Still, a solution has emerged in the form of "large receive offload" (LRO), which takes a very similar approach: incoming packets are merged at reception time so that the operating system sees far fewer of them. This merging can be done either in the driver or in the hardware; even LRO emulation in the driver has performance benefits. LRO is widely supported by 10G drivers under Linux.
But LRO is a bit of a flawed solution, according to Herbert; the real problem is that it "merges everything in sight." This transformation is lossy; if there are important differences between the headers in incoming packets, those differences will be lost. And that breaks things. If a system is serving as a router, it really should not be changing the headers on packets as they pass through. LRO can totally break satellite-based connections, where some very strange header tricks are done by providers to make the whole thing work.
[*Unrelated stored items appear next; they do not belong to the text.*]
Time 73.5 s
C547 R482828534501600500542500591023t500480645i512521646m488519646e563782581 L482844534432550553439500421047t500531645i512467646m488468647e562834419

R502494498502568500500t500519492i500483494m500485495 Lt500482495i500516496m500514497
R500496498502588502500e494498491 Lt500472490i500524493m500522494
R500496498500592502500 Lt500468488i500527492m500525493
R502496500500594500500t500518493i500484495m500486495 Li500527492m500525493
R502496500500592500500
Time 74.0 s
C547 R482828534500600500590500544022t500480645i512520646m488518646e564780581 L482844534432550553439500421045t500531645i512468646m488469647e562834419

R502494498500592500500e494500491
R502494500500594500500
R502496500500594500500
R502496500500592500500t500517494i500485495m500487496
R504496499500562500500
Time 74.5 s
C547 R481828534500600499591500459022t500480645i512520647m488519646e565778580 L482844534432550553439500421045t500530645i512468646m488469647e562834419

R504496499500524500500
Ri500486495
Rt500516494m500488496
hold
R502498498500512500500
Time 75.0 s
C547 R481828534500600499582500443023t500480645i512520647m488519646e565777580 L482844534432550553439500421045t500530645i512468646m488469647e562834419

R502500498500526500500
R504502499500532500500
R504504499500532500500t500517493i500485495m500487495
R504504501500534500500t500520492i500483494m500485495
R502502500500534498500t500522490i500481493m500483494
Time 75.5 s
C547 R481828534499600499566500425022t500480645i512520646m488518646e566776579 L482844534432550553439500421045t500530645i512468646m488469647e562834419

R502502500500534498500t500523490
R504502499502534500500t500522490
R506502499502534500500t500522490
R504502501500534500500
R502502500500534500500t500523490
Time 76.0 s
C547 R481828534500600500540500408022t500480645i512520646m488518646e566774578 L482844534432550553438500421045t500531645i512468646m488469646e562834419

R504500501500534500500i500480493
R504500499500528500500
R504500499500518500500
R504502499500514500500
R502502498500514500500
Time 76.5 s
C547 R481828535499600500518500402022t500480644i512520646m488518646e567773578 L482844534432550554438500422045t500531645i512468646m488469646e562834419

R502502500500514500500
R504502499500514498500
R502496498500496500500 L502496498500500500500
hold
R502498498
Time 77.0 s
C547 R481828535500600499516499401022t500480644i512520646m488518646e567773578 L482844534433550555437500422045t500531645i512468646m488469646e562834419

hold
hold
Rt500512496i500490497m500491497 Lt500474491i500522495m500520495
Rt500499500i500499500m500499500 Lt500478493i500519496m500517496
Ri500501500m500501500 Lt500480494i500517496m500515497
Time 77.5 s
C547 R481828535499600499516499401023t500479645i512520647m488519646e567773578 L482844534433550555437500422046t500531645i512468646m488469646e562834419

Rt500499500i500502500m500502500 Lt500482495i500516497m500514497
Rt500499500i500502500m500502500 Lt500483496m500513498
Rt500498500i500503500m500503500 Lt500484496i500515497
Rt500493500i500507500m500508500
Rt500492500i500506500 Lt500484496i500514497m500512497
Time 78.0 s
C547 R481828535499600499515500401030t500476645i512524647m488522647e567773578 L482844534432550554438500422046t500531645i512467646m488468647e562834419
And bridging breaks, which is a serious problem: most virtualization setups use a virtual network bridge between the host and its clients. One might simply avoid using LRO in such situations, but these also tend to be the workloads that one really wants to optimize. Virtualized networking, in particular, is already slower; any possible optimization in this area is much needed.
The solution is generic receive offload (GRO). In GRO, the criteria for which packets can be merged is greatly restricted; the MAC headers must be identical and only a few TCP or IP headers can differ. In fact, the set of headers which can differ is severely restricted: checksums are necessarily different, and the IP ID field is allowed to increment. Even the TCP timestamps must be identical, which is less of a restriction than it may seem; the timestamp is a relatively low-resolution field, so it's not uncommon for lots of packets to have the same timestamp. As a result of these restrictions, merged packets can be resegmented losslessly; as an added benefit, the GSO code can be used to perform resegmentation.
One other nice thing about GRO is that, unlike LRO, it is not limited to TCP/IPv4.